[ Question ]

Where are people thinking and talking about global coordination for AI safety?

byWei_Dai1mo22nd May 20198 comments

86


Many AI safety researchers these days are not aiming for a full solution to AI safety (e.g., the classic Friendly AI), but just trying to find good enough partial solutions that would buy time for or otherwise help improve global coordination on AI research (which in turn would buy more time for AI safety work), or trying to obtain partial solutions that would only make a difference if the world had a higher level of global coordination than it does today.

My question is, who is thinking directly about how to achieve such coordination (aside from FHI's Center for the Governance of AI, which I'm aware of) and where are they talking about it? I personally have a bunch of questions related to this topic (see below) and I'm not sure what's a good place to ask them. If there's not an existing online forum, it seems a good idea to start thinking about building one (which could perhaps be modeled after the AI Alignment Forum, or follow some other model).

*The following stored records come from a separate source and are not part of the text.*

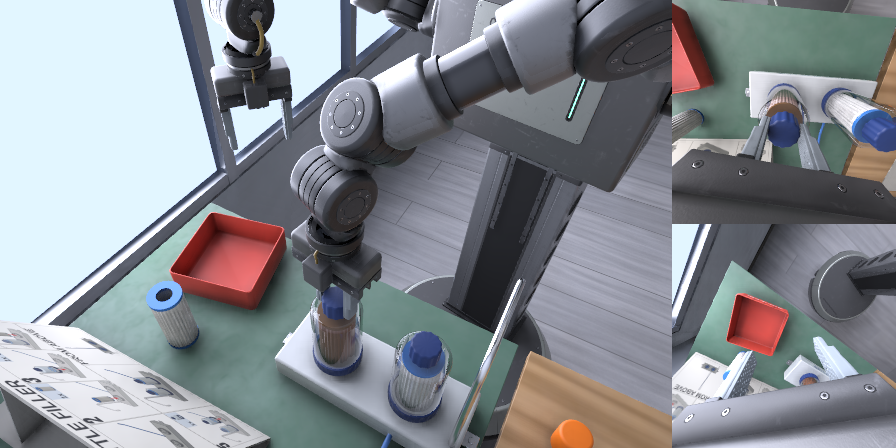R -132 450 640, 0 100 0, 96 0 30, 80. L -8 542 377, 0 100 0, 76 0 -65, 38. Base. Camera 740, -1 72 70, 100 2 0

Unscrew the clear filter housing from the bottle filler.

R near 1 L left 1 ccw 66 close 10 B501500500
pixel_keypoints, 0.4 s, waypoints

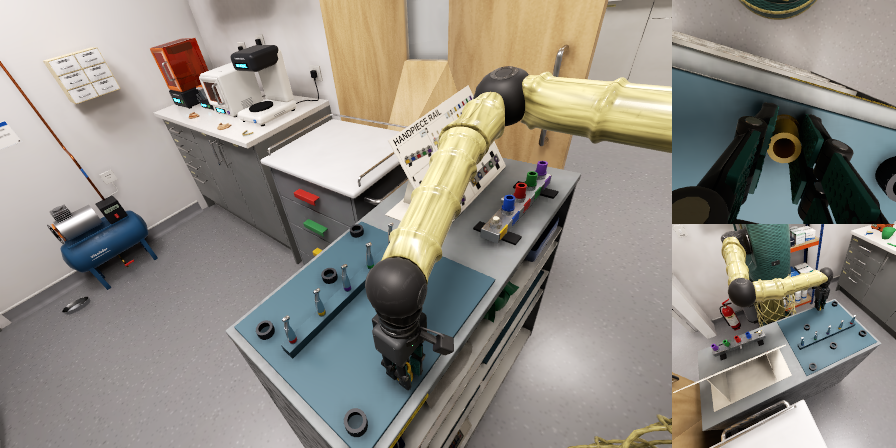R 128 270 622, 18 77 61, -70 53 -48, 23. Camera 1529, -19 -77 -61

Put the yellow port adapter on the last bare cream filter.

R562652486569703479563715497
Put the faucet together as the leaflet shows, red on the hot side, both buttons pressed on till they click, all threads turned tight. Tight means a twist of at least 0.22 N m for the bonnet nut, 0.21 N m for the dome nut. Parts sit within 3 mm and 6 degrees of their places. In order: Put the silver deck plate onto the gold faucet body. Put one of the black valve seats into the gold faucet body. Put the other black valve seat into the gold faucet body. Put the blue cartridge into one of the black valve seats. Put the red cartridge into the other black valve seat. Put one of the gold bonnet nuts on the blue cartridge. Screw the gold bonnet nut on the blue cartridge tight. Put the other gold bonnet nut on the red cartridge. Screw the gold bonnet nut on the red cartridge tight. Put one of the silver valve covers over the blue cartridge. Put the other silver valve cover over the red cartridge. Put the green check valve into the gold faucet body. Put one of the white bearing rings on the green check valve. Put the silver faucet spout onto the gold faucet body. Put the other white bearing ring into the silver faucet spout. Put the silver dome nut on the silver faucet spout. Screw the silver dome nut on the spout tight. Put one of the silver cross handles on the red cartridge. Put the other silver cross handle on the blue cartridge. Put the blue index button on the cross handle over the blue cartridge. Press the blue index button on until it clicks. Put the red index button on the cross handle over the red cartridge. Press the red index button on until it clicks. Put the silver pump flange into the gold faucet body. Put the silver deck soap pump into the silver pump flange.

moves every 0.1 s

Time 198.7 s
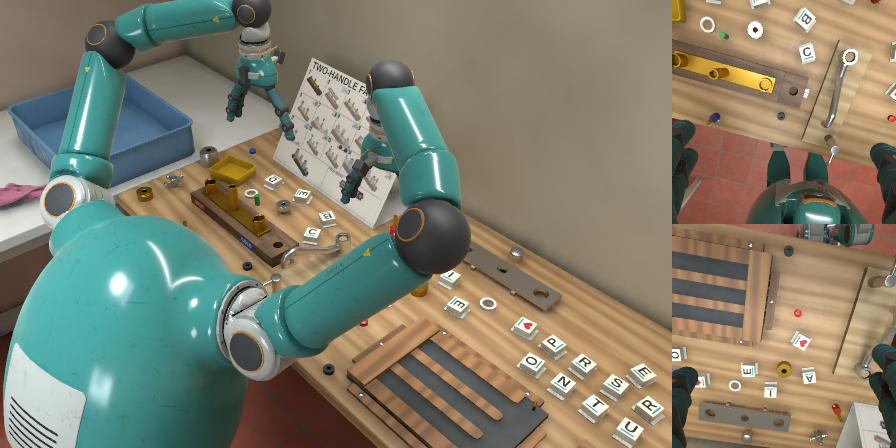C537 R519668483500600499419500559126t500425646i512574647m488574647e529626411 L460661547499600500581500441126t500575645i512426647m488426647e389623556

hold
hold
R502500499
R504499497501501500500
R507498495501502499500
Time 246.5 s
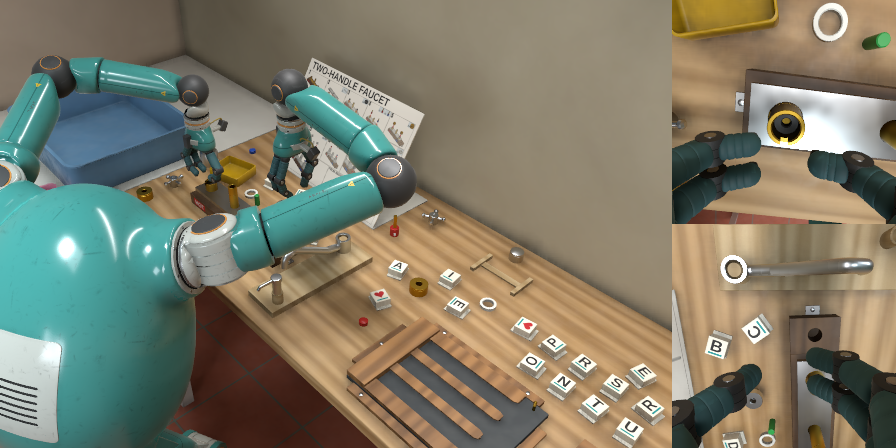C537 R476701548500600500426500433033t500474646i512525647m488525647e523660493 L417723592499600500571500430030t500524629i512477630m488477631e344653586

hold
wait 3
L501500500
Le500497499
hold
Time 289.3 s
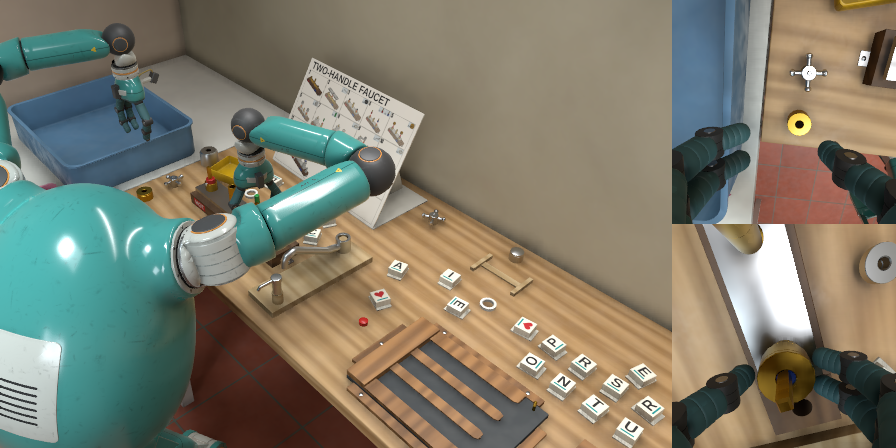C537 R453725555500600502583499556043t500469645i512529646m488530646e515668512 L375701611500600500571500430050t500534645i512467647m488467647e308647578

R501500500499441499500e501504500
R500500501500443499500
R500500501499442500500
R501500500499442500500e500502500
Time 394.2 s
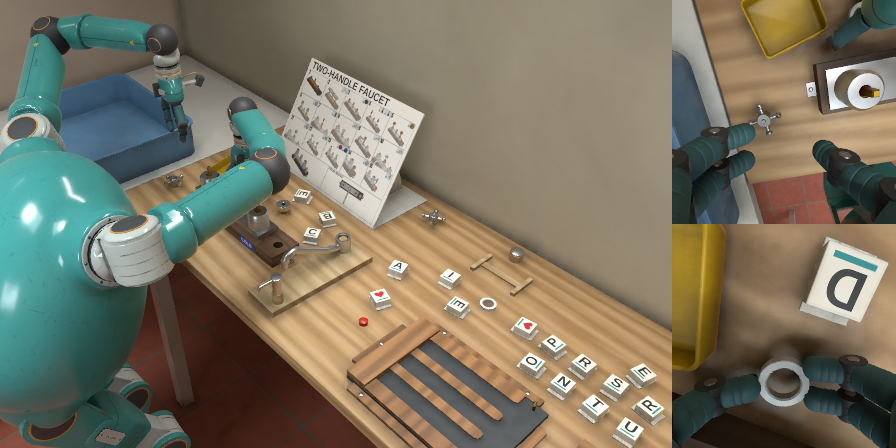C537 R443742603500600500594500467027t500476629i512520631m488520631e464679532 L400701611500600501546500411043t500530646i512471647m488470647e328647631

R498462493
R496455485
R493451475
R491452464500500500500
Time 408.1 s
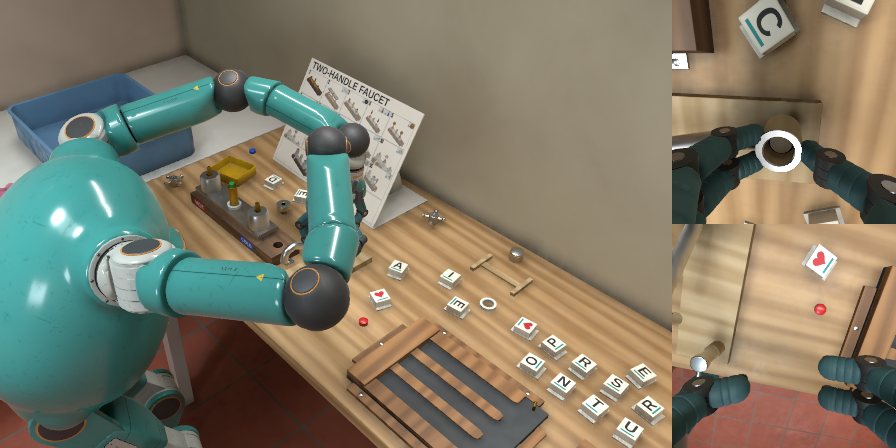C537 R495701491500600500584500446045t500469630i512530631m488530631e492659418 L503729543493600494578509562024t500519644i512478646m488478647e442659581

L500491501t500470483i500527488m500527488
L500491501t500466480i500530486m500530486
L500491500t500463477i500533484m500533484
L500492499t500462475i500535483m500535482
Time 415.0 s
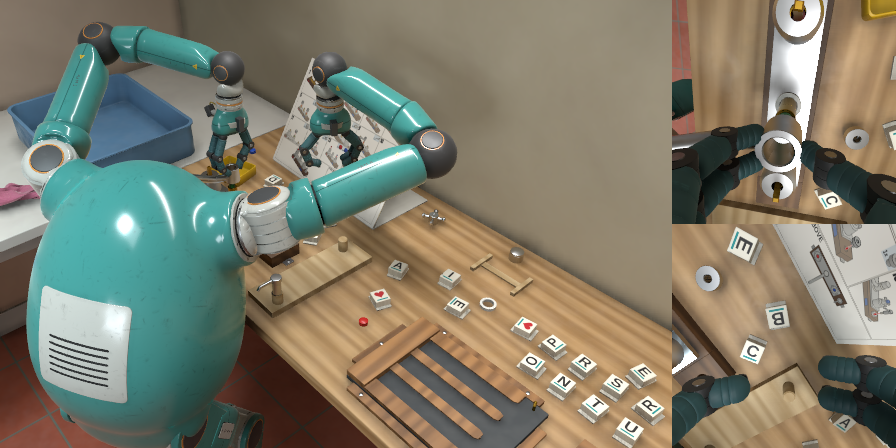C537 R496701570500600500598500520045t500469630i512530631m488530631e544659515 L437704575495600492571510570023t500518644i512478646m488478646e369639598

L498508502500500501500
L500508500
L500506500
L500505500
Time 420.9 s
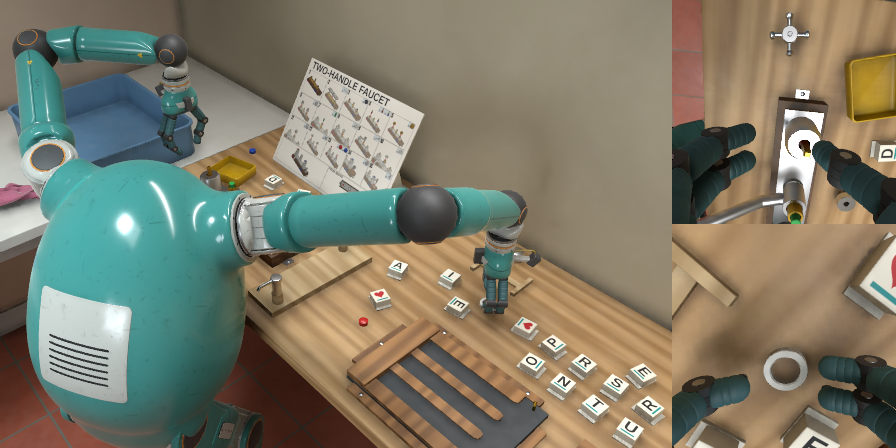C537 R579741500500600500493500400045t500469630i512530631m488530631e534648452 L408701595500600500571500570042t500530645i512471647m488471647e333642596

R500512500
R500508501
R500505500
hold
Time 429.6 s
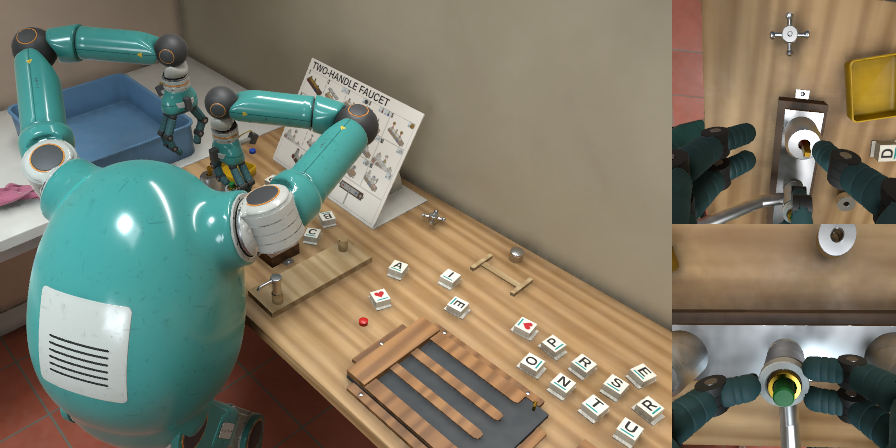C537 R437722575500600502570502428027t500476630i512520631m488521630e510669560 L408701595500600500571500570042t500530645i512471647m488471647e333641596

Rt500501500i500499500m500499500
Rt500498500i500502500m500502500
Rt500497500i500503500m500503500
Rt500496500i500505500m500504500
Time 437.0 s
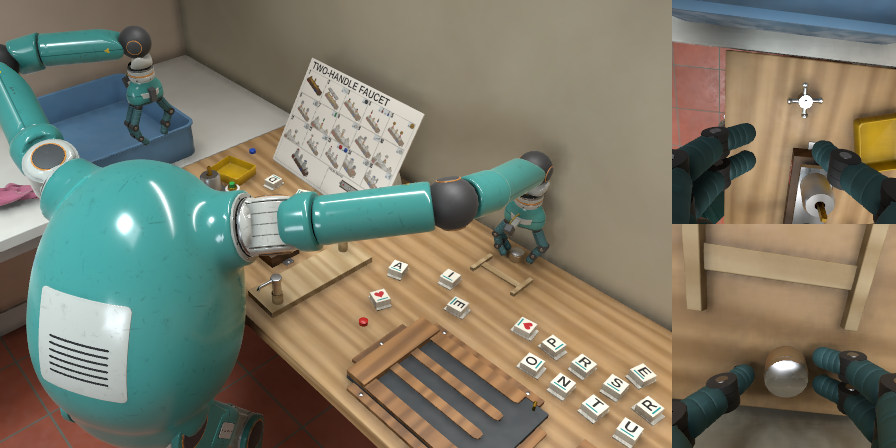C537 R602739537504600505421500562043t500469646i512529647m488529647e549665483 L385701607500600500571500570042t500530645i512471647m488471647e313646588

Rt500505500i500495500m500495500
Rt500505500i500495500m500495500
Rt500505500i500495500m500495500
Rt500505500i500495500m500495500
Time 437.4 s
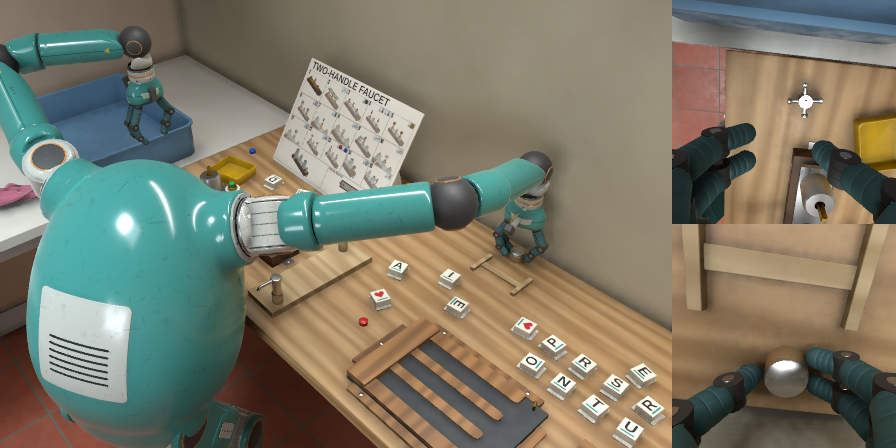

  1. What are the implications of the current US-China trade war?
  2. Human coordination ability seems within an order of magnitude of what's needed for AI safety. Why the coincidence? (Why isn’t it much higher or lower?)
  3. When humans made advances in coordination ability in the past, how was that accomplished? What are the best places to apply leverage today?
  4. Information technology has massively increased certain kinds of coordination (e.g., email, eBay, Facebook, Uber), but at the international relations level, IT seems to have made very little impact. Why?
  5. Certain kinds of AI safety work could seemingly make global coordination harder, by reducing perceived risks or increasing perceived gains from non-cooperation. Is this a realistic concern?
  6. What are the best intellectual tools for thinking about this stuff? Just study massive amounts of history and let one's brain's learning algorithms build what models it can?

86

New Answer
Ask Related Question
New Comment

5 Answers

My question is, who is thinking directly about how to achieve such coordination (aside from FHI's Center for the Governance of AI, which I'm aware of) and where are they talking about it?

OpenAI has a policy team (this 80,000 Hours podcast episode is an interview with three people from that team), and I think their research areas include models for coordination between top AI labs, and improving publication norms in AI (e.g. maybe striving for norms that are more like those in computer security, where people are expected to follow some responsible disclosure process when publishing about new vulnerabilities). For example, the way OpenAI is releasing their new language model GPT-2 seems like a useful way to learn about the usefulness/feasibility of new publication norms in AI (see the "Release Strategy" section here).

I think related work is also being done at the Centre for the Study of Existential Risk (CSER).

Last year there was a prize for papers and the authors spoke on a panel about this subject at HLAI 2018.

I want to focus on your second question: "Human coordination ability seems within an order of magnitude of what's needed for AI safety. Why the coincidence? (Why isn’t it much higher or lower?)"

Bottom line up front: Humanity has faced a few potentially existential crises in the past; world wars, nuclear standoffs, and the threat of biological warfare. The fact that we survived those, plus selection bias, seems like a sufficient explanation of why we are near the threshold for our current crises.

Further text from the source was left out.